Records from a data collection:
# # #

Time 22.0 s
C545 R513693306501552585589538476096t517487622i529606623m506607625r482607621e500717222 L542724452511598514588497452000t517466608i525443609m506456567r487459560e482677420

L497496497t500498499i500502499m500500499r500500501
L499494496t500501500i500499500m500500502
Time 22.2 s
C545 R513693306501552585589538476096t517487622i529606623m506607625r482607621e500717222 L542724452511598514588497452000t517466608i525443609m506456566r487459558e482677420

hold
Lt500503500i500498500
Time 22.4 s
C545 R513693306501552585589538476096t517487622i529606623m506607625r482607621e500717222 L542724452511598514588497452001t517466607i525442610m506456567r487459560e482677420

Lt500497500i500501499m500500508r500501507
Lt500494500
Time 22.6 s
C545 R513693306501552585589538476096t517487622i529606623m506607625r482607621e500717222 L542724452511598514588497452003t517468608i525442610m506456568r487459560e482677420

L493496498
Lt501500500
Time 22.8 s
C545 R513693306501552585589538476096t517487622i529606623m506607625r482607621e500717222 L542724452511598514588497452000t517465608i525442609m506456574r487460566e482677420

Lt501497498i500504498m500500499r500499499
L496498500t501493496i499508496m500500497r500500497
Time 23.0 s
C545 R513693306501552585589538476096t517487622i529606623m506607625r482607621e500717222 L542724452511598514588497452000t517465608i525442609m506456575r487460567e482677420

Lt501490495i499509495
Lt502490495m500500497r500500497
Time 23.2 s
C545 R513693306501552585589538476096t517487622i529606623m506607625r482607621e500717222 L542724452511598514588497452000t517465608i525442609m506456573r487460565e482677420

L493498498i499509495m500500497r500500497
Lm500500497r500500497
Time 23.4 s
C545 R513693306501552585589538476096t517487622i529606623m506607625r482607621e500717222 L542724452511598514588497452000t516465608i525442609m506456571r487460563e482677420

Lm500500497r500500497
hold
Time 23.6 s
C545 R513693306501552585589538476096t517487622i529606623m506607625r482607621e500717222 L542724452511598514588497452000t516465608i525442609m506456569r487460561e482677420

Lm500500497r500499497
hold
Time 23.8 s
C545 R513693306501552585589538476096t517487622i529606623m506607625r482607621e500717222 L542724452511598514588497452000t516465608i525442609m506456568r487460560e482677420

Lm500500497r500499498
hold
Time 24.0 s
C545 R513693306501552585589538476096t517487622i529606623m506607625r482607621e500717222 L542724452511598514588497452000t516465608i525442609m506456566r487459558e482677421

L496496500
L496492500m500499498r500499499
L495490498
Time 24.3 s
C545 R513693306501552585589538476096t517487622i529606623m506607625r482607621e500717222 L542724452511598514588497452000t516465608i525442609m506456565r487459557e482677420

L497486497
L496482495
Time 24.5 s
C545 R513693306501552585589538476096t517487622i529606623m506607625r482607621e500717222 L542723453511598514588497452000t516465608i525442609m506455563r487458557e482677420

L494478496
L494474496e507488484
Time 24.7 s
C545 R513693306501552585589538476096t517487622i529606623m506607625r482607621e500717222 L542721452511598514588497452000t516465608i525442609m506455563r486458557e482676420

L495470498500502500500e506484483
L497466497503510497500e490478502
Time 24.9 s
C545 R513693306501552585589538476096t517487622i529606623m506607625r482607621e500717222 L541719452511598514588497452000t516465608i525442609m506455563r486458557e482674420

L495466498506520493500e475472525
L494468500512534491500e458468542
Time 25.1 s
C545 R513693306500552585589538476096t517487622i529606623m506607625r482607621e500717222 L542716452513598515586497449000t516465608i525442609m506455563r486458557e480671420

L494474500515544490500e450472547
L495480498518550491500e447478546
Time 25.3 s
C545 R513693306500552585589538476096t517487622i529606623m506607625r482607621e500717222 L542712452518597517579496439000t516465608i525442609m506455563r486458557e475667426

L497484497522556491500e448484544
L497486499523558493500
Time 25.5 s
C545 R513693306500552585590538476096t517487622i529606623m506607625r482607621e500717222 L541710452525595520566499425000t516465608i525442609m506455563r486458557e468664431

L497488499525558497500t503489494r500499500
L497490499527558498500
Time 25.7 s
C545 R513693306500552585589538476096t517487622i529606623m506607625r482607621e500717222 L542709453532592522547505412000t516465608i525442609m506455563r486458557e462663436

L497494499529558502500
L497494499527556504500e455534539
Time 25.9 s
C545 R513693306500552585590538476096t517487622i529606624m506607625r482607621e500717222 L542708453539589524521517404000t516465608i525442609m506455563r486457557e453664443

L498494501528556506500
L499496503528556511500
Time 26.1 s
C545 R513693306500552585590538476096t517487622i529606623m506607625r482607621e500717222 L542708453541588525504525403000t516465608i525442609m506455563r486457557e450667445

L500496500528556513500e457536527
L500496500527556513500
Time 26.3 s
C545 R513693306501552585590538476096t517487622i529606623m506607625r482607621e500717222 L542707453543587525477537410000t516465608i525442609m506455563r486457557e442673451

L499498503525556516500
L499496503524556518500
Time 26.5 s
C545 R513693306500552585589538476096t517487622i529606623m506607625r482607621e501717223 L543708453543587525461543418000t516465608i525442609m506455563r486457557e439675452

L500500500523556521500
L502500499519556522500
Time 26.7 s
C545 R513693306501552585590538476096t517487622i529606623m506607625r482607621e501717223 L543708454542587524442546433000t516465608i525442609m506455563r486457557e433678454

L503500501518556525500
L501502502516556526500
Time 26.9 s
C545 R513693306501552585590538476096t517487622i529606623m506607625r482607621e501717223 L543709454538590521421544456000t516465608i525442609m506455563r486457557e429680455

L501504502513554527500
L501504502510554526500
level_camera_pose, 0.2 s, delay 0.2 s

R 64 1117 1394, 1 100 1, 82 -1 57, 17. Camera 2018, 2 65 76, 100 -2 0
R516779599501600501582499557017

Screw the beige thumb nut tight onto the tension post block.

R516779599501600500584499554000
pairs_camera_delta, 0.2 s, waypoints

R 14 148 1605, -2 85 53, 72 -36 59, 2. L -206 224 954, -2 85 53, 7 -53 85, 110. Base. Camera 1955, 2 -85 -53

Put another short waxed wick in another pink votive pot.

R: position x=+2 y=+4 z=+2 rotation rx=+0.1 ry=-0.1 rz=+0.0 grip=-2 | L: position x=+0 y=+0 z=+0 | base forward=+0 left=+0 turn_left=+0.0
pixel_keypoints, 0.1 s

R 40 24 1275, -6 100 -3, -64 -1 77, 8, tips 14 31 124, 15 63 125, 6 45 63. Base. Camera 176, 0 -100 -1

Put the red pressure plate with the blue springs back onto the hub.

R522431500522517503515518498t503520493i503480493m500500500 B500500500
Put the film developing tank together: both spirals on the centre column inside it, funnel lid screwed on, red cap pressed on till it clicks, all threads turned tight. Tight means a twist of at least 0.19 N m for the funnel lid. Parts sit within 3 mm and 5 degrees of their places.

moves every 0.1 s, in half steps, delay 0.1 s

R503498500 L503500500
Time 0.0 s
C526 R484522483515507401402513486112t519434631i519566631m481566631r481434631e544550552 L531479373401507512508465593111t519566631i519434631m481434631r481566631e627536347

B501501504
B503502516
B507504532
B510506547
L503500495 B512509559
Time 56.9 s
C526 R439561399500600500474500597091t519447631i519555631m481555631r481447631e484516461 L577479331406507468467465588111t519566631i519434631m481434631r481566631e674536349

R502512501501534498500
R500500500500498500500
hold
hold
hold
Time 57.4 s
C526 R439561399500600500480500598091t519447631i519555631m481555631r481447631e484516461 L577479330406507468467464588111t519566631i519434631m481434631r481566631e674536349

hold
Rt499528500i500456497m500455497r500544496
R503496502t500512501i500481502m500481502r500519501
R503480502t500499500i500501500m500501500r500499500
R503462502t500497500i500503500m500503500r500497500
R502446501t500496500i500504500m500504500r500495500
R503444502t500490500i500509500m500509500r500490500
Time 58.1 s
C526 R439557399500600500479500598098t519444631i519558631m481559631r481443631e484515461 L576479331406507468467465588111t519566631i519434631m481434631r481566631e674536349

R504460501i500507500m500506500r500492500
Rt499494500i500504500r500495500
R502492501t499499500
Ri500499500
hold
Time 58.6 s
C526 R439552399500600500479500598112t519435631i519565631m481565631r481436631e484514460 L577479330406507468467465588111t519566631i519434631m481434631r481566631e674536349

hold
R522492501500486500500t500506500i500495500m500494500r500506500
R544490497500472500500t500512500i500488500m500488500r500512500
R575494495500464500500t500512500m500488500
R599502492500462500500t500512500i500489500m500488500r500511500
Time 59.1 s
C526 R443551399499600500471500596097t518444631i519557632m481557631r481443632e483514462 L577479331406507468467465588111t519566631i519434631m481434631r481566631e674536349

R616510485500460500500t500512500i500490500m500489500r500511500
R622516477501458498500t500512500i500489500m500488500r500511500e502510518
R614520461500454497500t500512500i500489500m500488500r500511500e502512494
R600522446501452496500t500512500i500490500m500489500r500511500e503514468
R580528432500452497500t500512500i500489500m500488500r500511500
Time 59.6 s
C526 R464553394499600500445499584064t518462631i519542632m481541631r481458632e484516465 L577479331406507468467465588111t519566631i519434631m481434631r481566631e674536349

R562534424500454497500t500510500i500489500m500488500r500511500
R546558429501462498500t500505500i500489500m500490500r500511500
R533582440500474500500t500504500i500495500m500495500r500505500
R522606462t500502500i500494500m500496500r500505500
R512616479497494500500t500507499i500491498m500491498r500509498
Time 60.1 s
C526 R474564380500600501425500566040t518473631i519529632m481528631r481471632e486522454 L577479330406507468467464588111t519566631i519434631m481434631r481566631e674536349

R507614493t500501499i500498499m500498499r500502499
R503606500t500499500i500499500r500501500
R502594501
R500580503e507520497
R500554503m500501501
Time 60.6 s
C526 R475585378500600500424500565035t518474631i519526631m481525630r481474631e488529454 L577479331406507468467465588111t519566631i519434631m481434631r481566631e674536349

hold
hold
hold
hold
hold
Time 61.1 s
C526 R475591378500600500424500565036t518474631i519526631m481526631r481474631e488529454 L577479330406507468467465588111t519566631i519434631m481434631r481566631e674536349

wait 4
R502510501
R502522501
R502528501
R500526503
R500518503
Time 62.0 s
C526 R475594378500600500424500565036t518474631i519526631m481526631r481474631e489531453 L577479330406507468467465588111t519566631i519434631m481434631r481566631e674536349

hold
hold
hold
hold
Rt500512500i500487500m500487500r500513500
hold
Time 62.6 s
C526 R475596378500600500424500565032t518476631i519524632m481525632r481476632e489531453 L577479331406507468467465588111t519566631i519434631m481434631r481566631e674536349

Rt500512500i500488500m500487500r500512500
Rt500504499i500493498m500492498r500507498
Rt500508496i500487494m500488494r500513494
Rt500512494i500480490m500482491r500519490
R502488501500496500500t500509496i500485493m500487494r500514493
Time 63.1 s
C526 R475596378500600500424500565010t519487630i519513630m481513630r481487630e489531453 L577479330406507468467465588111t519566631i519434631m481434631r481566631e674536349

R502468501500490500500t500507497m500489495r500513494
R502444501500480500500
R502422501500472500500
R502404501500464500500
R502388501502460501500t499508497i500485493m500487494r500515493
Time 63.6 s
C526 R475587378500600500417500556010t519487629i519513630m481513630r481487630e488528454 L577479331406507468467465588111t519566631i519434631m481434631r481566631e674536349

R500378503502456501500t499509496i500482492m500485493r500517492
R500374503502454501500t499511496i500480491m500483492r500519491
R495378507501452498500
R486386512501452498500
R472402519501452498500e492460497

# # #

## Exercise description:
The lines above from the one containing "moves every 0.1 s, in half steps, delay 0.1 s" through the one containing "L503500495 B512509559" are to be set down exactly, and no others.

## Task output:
moves every 0.1 s, in half steps, delay 0.1 s

R503498500 L503500500
Time 0.0 s
C526 R484522483515507401402513486112t519434631i519566631m481566631r481434631e544550552 L531479373401507512508465593111t519566631i519434631m481434631r481566631e627536347

B501501504
B503502516
B507504532
B510506547
L503500495 B512509559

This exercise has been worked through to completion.